With a dizzying array of talks and books on the subject, everyone in the Christian media, too, has something to say – from the conservative to the liberal end of the spectrum. It’s a bit of a minefield to navigate.
Maybe you’re reading this and you’re not a Christian. Maybe you’ve always thought we were weird and prudish. I’m about to add to the minefield with my two cents, so if you’re interested, stay with me here.
No matter how many speakers or authors I could turn to for advice on sex, the bible is my first point of reference. Here’s a few key verses on the subject:
‘Therefore a man shall leave his father and his mother and hold fast to his wife, and they shall become one flesh’. Genesis 2:24
‘Let marriage be held in honor among all, and let the marriage bed be undefiled.’ Hebrews 13:4
‘Do you not know that your bodies are temples of the Holy Spirit, who is in you, whom you have received from God? You are not your own; you were bought at a price. Therefore honor God with your bodies.’ 1 Corinthians 6:19-20
‘However, let each one of you love his wife as himself, and let the wife see that she respects her husband.’ Ephesians 5:33
If you take the above four verses and apply them with the wisdom of the Holy Spirit, you have a basis for a fulfilling relationship where sex is both physically and emotionally safe. The older I get, the more sure I become that in no other context will sex be as meaningful as within a loving marriage.
If the concept of ‘emotionally safe’ sounds odd, I’ll try to explain. Firstly, even if a cheesy rom-com is your reference point here, sex is a way of strengthening an emotional bond between two people. When that bond severs, it’s bound to hurt. If our bodies are a temple of the Holy Spirit, we’re not just physical beings, but spiritual ones too; so, if you’re creating and breaking bond after bond, that’s a lot of hurt. Hurt you may not feel straight away, but will damage long term.

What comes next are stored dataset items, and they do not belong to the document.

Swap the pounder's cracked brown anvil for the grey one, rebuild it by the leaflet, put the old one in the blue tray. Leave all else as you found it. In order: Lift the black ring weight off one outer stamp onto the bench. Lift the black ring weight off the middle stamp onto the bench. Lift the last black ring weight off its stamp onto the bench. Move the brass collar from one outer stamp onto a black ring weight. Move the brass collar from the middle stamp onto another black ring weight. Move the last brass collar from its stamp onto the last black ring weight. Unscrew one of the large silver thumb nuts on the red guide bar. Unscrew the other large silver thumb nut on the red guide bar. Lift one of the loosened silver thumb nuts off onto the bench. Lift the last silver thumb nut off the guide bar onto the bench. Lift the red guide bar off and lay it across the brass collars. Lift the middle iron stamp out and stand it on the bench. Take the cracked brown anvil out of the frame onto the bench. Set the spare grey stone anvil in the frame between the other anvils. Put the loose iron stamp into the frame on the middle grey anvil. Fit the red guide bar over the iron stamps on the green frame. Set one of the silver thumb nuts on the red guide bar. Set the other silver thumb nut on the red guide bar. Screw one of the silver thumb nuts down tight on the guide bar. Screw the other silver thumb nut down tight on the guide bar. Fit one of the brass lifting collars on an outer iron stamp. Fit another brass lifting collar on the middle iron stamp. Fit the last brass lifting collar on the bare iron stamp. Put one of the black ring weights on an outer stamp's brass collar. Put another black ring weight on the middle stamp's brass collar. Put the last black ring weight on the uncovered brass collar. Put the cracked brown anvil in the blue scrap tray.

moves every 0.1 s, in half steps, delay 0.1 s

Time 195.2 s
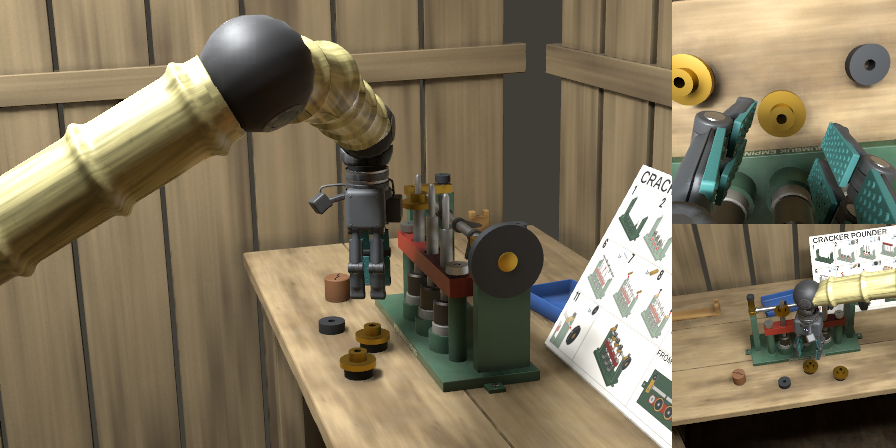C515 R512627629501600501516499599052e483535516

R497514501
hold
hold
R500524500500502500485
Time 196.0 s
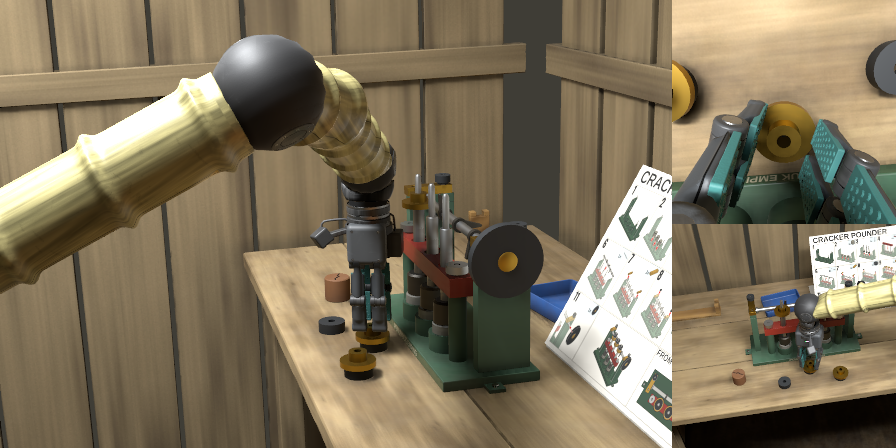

With this in mind, I’d conclude that sex, as God sees it, is pretty important. He created it, after all. It’s a gift given to us, and used properly, it’s meant to be fantastic. Go read Song of Solomon if you don’t believe me. Abused, though, and we get left with some scars.
The media is wrong about sex because it doesn’t take into account the very cost of its devaluation. But I believe in a personal God who, when we let him, takes great care in ensuring we are valued and loved.
So what about all these differing viewpoints in the Christian sphere?
What matters to me is that the underlying principle is the same. That is, firstly: it doesn’t gloss over, embellish or twist what the bible says. And secondly, it is rooted in love, mercy and compassion. Condemnation is what Jesus set us free from; let’s leave it at the cross, and think twice before passing judgement. In God’s eyes, sin is sin.
There are things the bible isn’t specific about. That’s why Jesus sent us the Holy Spirit, to give us clarity on life’s greyer areas. Christians still slip up in this area, just as we make mistakes and blunders in every other aspect of life. But our infinitely merciful God sees our hearts and fixes our deepest hurts. Sex is neither too big nor too small for Him. I for one want to align myself with His views on the subject, because I’m convinced the rest of the world doesn’t have the answer.